= Harnett County Library System =

Library system in North Carolina, US

The Harnett County Library System is based in Lillington, Harnett County, North Carolina, in the United States. It has branches in Angier, Benhaven, Coats, Dunn, Erwin, Anderson Creek Primary School, and the Boone Trail Community Center and Library. The population served is 128,140. The main library building in Lillington has 14,395 square feet and employs 14.5 full-time-equivalent staff.

== History ==
In 2014 the Harnett County Library System joined the NC Cardinal system. The collaboration of materials has benefited not only the individual patrons but also local small-town libraries across North Carolina.

== Local History Room ==
The Harnett County Public Library's Local History Room provides basic research materials to historians and genealogists with an emphasis on Harnett County and the Cape Fear Valley.

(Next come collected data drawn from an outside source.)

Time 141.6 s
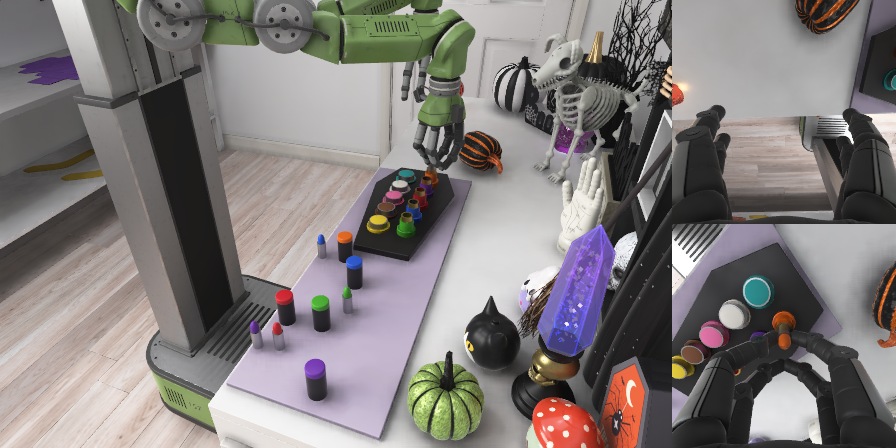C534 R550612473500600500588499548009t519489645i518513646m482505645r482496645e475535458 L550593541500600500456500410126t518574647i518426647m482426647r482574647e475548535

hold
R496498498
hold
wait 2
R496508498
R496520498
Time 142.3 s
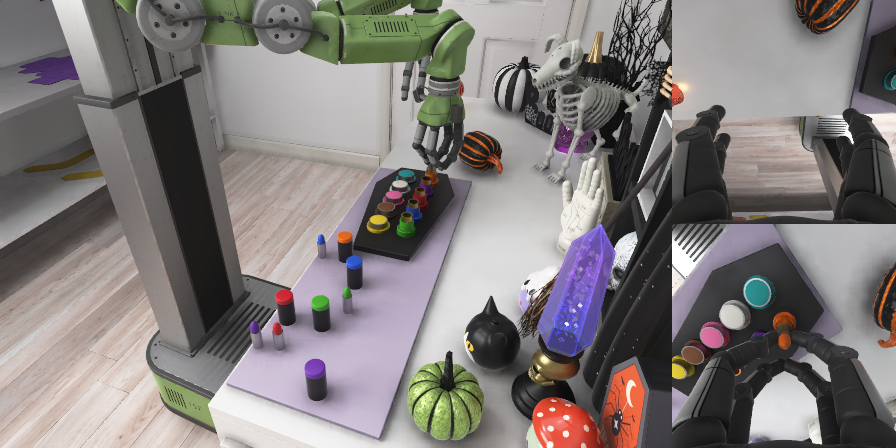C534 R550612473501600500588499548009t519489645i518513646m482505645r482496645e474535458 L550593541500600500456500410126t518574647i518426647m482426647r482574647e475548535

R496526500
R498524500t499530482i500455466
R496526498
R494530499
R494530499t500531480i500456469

Unique materials in the local history collection include a vertical file, obituary file, and picture file (from the collections of the late Talbott McNeill Stewart and Luci Uzzle) which are viewable on the library's online catalog. The library also has a small collection of old and new maps, some local schools' yearbooks, and a variety of photographs and documents from the late 1800s to mid 1900s that are in the process of being archived. The library also has a folder for each senior class of Lillington High School from 1944-1977.

The library owns microfilm copies of Harnett County Census records, 1790-1930 which is also available through the State Library in Raleigh. The local history collection also includes the N.C. Folklore Society Journal, the N.C. Historical Review, and other literary and scholarly publications from UNC Chapel Hill and Duke. In addition, the library owns a collection of primary source materials covering North Carolina History from the earliest days of the colony to the American Civil War.

The Local History Room is now located within the computer lab and is open during regular library hours. Archival materials are available to view by appointment.